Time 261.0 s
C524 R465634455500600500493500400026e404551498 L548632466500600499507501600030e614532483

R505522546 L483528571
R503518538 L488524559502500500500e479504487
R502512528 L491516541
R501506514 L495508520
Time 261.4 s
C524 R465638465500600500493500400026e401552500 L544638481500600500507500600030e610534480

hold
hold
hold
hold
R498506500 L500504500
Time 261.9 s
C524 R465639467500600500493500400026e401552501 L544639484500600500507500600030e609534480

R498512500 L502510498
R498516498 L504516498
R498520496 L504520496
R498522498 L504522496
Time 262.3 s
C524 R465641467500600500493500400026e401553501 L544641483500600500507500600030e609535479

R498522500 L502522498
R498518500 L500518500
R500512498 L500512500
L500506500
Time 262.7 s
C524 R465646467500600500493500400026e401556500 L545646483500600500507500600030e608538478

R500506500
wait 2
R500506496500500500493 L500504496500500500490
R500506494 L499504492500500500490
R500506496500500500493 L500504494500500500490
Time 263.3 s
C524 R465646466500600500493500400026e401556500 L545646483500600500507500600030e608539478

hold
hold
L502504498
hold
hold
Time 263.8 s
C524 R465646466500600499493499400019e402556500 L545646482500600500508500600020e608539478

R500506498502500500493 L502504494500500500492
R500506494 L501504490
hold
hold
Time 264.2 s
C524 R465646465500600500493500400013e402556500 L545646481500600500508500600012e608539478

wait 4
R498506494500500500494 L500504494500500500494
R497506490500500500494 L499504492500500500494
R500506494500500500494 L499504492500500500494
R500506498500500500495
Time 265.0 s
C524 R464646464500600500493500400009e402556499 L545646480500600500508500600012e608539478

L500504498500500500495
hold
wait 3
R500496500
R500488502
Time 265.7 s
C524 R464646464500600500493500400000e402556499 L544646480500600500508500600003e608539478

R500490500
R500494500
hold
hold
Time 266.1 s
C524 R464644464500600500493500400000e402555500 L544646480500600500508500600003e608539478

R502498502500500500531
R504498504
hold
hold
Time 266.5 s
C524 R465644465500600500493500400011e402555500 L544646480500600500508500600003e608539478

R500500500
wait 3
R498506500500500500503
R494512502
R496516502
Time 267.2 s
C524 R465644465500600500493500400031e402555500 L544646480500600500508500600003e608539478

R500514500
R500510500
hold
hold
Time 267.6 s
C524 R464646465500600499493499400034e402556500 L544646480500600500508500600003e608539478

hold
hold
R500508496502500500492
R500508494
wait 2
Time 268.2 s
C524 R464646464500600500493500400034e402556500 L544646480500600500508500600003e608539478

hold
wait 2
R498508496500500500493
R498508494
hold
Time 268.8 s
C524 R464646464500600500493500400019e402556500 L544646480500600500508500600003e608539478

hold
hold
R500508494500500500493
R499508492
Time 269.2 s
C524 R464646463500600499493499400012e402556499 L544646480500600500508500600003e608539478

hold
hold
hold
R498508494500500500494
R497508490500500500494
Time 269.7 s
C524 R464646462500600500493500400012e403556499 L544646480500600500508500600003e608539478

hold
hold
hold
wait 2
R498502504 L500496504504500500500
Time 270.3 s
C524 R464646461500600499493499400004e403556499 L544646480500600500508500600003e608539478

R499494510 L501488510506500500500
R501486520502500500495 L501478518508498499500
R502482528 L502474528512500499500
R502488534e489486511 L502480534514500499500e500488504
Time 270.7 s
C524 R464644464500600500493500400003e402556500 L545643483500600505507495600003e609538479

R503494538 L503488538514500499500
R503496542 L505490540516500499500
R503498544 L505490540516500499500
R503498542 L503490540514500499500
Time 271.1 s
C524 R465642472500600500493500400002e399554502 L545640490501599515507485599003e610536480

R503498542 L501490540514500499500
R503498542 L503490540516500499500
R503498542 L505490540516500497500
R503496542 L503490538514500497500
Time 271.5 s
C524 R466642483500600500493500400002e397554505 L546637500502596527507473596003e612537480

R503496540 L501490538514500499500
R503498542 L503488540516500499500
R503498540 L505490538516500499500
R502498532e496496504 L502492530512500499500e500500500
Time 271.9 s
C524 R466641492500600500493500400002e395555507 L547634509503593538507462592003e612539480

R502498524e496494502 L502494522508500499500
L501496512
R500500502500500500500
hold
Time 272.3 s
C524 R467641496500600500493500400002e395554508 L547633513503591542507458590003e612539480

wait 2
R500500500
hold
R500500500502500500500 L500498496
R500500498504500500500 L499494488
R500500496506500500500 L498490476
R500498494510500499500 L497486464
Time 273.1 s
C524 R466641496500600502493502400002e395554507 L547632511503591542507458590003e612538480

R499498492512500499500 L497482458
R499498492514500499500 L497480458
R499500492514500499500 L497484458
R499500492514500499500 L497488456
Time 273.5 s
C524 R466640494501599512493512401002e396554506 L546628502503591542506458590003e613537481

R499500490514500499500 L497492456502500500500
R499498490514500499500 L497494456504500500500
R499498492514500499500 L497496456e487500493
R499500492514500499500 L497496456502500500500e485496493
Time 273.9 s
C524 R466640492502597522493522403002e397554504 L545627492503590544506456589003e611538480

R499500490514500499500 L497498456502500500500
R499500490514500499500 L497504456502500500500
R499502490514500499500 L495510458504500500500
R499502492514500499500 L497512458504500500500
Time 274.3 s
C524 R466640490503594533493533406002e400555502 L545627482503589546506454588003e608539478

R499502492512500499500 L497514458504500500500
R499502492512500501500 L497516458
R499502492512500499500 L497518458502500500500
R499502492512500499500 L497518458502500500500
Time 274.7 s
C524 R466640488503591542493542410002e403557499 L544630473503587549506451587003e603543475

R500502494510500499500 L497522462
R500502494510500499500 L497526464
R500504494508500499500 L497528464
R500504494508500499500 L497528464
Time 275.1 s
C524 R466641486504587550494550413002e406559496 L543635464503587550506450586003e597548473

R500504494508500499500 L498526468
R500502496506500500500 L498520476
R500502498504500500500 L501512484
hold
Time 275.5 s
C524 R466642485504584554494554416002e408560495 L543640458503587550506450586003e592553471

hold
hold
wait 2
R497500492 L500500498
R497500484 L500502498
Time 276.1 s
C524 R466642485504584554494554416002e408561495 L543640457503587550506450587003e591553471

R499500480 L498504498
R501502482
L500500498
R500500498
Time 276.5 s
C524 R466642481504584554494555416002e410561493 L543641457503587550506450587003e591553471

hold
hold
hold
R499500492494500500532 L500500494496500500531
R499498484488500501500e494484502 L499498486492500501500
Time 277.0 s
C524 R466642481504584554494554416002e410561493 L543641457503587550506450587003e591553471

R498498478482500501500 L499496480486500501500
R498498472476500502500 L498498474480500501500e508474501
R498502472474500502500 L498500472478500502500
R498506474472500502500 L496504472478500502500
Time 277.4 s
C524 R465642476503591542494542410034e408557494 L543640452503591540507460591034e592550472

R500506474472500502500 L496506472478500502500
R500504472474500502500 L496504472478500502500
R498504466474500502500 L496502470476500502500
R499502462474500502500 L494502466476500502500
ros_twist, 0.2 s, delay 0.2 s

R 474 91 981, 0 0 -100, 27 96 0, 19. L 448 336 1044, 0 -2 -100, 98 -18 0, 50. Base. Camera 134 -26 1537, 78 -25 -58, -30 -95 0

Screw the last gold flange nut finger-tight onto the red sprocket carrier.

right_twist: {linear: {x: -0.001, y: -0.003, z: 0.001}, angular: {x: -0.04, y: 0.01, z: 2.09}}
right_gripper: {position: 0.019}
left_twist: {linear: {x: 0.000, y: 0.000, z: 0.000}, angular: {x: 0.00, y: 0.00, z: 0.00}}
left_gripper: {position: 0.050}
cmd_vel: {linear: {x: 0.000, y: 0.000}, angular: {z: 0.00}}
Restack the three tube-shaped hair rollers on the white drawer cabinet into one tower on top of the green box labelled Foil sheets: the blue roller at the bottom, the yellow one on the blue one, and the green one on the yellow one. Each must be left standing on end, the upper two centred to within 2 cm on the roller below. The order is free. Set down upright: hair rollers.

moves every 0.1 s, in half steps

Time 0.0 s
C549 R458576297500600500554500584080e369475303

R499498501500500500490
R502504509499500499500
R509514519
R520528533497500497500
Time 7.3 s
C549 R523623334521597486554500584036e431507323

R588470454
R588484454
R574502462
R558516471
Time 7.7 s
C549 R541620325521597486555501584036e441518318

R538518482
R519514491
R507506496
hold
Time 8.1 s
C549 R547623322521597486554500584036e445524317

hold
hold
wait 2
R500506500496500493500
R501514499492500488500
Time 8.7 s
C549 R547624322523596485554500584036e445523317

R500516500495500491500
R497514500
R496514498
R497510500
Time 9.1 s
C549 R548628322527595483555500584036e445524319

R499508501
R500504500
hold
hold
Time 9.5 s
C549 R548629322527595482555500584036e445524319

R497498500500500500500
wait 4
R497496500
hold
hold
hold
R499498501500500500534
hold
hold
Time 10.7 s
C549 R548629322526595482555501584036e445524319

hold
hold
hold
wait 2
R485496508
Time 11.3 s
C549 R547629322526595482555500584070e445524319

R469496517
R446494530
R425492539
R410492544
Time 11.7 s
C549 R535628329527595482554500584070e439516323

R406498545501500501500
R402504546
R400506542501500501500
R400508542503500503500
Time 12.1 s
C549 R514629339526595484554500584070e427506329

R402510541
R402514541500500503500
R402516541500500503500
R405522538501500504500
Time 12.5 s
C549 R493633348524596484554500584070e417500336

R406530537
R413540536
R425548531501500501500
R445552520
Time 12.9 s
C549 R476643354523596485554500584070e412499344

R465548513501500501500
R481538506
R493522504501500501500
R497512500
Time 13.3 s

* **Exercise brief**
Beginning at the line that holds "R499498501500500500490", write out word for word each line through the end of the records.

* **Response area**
R499498501500500500490
R502504509499500499500
R509514519
R520528533497500497500
Time 7.3 s
C549 R523623334521597486554500584036e431507323

R588470454
R588484454
R574502462
R558516471
Time 7.7 s
C549 R541620325521597486555501584036e441518318

R538518482
R519514491
R507506496
hold
Time 8.1 s
C549 R547623322521597486554500584036e445524317

hold
hold
wait 2
R500506500496500493500
R501514499492500488500
Time 8.7 s
C549 R547624322523596485554500584036e445523317

R500516500495500491500
R497514500
R496514498
R497510500
Time 9.1 s
C549 R548628322527595483555500584036e445524319

R499508501
R500504500
hold
hold
Time 9.5 s
C549 R548629322527595482555500584036e445524319

R497498500500500500500
wait 4
R497496500
hold
hold
hold
R499498501500500500534
hold
hold
Time 10.7 s
C549 R548629322526595482555501584036e445524319

hold
hold
hold
wait 2
R485496508
Time 11.3 s
C549 R547629322526595482555500584070e445524319

R469496517
R446494530
R425492539
R410492544
Time 11.7 s
C549 R535628329527595482554500584070e439516323

R406498545501500501500
R402504546
R400506542501500501500
R400508542503500503500
Time 12.1 s
C549 R514629339526595484554500584070e427506329

R402510541
R402514541500500503500
R402516541500500503500
R405522538501500504500
Time 12.5 s
C549 R493633348524596484554500584070e417500336

R406530537
R413540536
R425548531501500501500
R445552520
Time 12.9 s
C549 R476643354523596485554500584070e412499344

R465548513501500501500
R481538506
R493522504501500501500
R497512500
Time 13.3 s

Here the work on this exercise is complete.